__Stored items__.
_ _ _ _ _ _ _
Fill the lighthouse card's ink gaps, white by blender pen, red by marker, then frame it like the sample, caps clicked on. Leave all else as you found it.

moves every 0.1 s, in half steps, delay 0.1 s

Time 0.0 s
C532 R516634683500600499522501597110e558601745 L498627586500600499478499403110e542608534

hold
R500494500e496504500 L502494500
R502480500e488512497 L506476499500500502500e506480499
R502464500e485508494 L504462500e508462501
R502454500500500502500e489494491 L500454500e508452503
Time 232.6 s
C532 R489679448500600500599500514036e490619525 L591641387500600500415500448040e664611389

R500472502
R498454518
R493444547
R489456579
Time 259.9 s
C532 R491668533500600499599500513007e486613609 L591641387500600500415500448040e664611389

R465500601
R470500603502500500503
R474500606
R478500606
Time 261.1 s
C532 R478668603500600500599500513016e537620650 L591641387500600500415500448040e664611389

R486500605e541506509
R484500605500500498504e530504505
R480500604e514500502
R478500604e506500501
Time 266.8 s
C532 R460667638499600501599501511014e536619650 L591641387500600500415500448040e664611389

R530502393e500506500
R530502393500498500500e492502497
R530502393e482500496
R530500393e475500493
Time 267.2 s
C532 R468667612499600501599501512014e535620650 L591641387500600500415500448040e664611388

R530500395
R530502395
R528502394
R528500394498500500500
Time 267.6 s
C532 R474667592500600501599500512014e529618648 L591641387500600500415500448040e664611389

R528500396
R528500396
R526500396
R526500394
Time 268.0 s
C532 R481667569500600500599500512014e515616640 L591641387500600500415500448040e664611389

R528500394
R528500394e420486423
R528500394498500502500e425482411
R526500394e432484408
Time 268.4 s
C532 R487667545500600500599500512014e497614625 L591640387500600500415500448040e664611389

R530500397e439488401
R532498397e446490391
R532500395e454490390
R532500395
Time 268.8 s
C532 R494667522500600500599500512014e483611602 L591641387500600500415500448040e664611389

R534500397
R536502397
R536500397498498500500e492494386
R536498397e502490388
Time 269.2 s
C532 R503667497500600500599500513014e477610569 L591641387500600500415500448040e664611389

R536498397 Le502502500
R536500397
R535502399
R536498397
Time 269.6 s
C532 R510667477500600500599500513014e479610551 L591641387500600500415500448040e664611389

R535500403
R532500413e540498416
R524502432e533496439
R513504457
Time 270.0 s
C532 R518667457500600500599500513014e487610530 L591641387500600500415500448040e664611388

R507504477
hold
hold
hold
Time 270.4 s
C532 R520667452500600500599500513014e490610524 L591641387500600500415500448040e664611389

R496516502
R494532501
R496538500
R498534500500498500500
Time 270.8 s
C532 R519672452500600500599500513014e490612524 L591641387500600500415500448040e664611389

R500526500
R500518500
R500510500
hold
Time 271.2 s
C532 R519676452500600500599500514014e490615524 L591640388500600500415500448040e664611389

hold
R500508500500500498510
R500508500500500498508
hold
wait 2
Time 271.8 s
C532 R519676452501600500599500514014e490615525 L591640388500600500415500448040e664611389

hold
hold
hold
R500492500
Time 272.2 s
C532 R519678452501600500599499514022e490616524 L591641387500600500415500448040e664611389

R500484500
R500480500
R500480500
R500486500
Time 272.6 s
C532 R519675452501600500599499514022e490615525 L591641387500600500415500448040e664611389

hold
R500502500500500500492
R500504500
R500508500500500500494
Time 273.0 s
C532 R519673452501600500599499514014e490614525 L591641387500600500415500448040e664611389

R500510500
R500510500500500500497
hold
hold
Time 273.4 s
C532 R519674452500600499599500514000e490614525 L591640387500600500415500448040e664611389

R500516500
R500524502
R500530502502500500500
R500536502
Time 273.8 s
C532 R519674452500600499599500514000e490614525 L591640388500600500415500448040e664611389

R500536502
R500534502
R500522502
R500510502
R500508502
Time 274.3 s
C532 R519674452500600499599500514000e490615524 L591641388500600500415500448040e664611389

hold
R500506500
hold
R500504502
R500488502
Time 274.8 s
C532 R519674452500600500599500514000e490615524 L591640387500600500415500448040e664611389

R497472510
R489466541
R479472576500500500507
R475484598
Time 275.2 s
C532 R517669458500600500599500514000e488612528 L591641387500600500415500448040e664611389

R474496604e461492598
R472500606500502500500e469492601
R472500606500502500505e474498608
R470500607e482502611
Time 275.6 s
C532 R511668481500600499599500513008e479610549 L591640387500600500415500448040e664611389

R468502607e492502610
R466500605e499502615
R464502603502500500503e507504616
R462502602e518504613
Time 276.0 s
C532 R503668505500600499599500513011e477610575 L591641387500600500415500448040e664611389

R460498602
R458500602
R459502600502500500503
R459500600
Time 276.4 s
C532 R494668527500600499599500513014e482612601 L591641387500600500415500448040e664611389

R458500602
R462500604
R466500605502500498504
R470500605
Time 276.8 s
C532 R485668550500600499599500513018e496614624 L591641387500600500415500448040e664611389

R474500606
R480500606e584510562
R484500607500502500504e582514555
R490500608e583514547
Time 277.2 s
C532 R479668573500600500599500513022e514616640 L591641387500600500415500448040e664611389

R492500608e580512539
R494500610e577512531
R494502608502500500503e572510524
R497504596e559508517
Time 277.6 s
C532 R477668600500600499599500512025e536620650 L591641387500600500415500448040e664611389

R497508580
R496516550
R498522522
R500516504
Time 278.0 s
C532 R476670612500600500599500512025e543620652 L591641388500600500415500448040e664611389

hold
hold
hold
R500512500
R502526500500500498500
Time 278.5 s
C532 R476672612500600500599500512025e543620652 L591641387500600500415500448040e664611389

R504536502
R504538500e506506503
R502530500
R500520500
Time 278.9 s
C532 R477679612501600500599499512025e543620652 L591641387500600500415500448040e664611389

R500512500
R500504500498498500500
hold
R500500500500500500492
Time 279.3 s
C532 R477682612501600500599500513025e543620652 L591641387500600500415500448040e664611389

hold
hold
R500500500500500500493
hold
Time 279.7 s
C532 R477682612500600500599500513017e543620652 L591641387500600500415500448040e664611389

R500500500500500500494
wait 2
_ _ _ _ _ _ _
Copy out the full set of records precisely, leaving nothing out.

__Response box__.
Fill the lighthouse card's ink gaps, white by blender pen, red by marker, then frame it like the sample, caps clicked on. Leave all else as you found it.

moves every 0.1 s, in half steps, delay 0.1 s

Time 0.0 s
C532 R516634683500600499522501597110e558601745 L498627586500600499478499403110e542608534

hold
R500494500e496504500 L502494500
R502480500e488512497 L506476499500500502500e506480499
R502464500e485508494 L504462500e508462501
R502454500500500502500e489494491 L500454500e508452503
Time 232.6 s
C532 R489679448500600500599500514036e490619525 L591641387500600500415500448040e664611389

R500472502
R498454518
R493444547
R489456579
Time 259.9 s
C532 R491668533500600499599500513007e486613609 L591641387500600500415500448040e664611389

R465500601
R470500603502500500503
R474500606
R478500606
Time 261.1 s
C532 R478668603500600500599500513016e537620650 L591641387500600500415500448040e664611389

R486500605e541506509
R484500605500500498504e530504505
R480500604e514500502
R478500604e506500501
Time 266.8 s
C532 R460667638499600501599501511014e536619650 L591641387500600500415500448040e664611389

R530502393e500506500
R530502393500498500500e492502497
R530502393e482500496
R530500393e475500493
Time 267.2 s
C532 R468667612499600501599501512014e535620650 L591641387500600500415500448040e664611388

R530500395
R530502395
R528502394
R528500394498500500500
Time 267.6 s
C532 R474667592500600501599500512014e529618648 L591641387500600500415500448040e664611389

R528500396
R528500396
R526500396
R526500394
Time 268.0 s
C532 R481667569500600500599500512014e515616640 L591641387500600500415500448040e664611389

R528500394
R528500394e420486423
R528500394498500502500e425482411
R526500394e432484408
Time 268.4 s
C532 R487667545500600500599500512014e497614625 L591640387500600500415500448040e664611389

R530500397e439488401
R532498397e446490391
R532500395e454490390
R532500395
Time 268.8 s
C532 R494667522500600500599500512014e483611602 L591641387500600500415500448040e664611389

R534500397
R536502397
R536500397498498500500e492494386
R536498397e502490388
Time 269.2 s
C532 R503667497500600500599500513014e477610569 L591641387500600500415500448040e664611389

R536498397 Le502502500
R536500397
R535502399
R536498397
Time 269.6 s
C532 R510667477500600500599500513014e479610551 L591641387500600500415500448040e664611389

R535500403
R532500413e540498416
R524502432e533496439
R513504457
Time 270.0 s
C532 R518667457500600500599500513014e487610530 L591641387500600500415500448040e664611388

R507504477
hold
hold
hold
Time 270.4 s
C532 R520667452500600500599500513014e490610524 L591641387500600500415500448040e664611389

R496516502
R494532501
R496538500
R498534500500498500500
Time 270.8 s
C532 R519672452500600500599500513014e490612524 L591641387500600500415500448040e664611389

R500526500
R500518500
R500510500
hold
Time 271.2 s
C532 R519676452500600500599500514014e490615524 L591640388500600500415500448040e664611389

hold
R500508500500500498510
R500508500500500498508
hold
wait 2
Time 271.8 s
C532 R519676452501600500599500514014e490615525 L591640388500600500415500448040e664611389

hold
hold
hold
R500492500
Time 272.2 s
C532 R519678452501600500599499514022e490616524 L591641387500600500415500448040e664611389

R500484500
R500480500
R500480500
R500486500
Time 272.6 s
C532 R519675452501600500599499514022e490615525 L591641387500600500415500448040e664611389

hold
R500502500500500500492
R500504500
R500508500500500500494
Time 273.0 s
C532 R519673452501600500599499514014e490614525 L591641387500600500415500448040e664611389

R500510500
R500510500500500500497
hold
hold
Time 273.4 s
C532 R519674452500600499599500514000e490614525 L591640387500600500415500448040e664611389

R500516500
R500524502
R500530502502500500500
R500536502
Time 273.8 s
C532 R519674452500600499599500514000e490614525 L591640388500600500415500448040e664611389

R500536502
R500534502
R500522502
R500510502
R500508502
Time 274.3 s
C532 R519674452500600499599500514000e490615524 L591641388500600500415500448040e664611389

hold
R500506500
hold
R500504502
R500488502
Time 274.8 s
C532 R519674452500600500599500514000e490615524 L591640387500600500415500448040e664611389

R497472510
R489466541
R479472576500500500507
R475484598
Time 275.2 s
C532 R517669458500600500599500514000e488612528 L591641387500600500415500448040e664611389

R474496604e461492598
R472500606500502500500e469492601
R472500606500502500505e474498608
R470500607e482502611
Time 275.6 s
C532 R511668481500600499599500513008e479610549 L591640387500600500415500448040e664611389

R468502607e492502610
R466500605e499502615
R464502603502500500503e507504616
R462502602e518504613
Time 276.0 s
C532 R503668505500600499599500513011e477610575 L591641387500600500415500448040e664611389

R460498602
R458500602
R459502600502500500503
R459500600
Time 276.4 s
C532 R494668527500600499599500513014e482612601 L591641387500600500415500448040e664611389

R458500602
R462500604
R466500605502500498504
R470500605
Time 276.8 s
C532 R485668550500600499599500513018e496614624 L591641387500600500415500448040e664611389

R474500606
R480500606e584510562
R484500607500502500504e582514555
R490500608e583514547
Time 277.2 s
C532 R479668573500600500599500513022e514616640 L591641387500600500415500448040e664611389

R492500608e580512539
R494500610e577512531
R494502608502500500503e572510524
R497504596e559508517
Time 277.6 s
C532 R477668600500600499599500512025e536620650 L591641387500600500415500448040e664611389

R497508580
R496516550
R498522522
R500516504
Time 278.0 s
C532 R476670612500600500599500512025e543620652 L591641388500600500415500448040e664611389

hold
hold
hold
R500512500
R502526500500500498500
Time 278.5 s
C532 R476672612500600500599500512025e543620652 L591641387500600500415500448040e664611389

R504536502
R504538500e506506503
R502530500
R500520500
Time 278.9 s
C532 R477679612501600500599499512025e543620652 L591641387500600500415500448040e664611389

R500512500
R500504500498498500500
hold
R500500500500500500492
Time 279.3 s
C532 R477682612501600500599500513025e543620652 L591641387500600500415500448040e664611389

hold
hold
R500500500500500500493
hold
Time 279.7 s
C532 R477682612500600500599500513017e543620652 L591641387500600500415500448040e664611389

R500500500500500500494
wait 2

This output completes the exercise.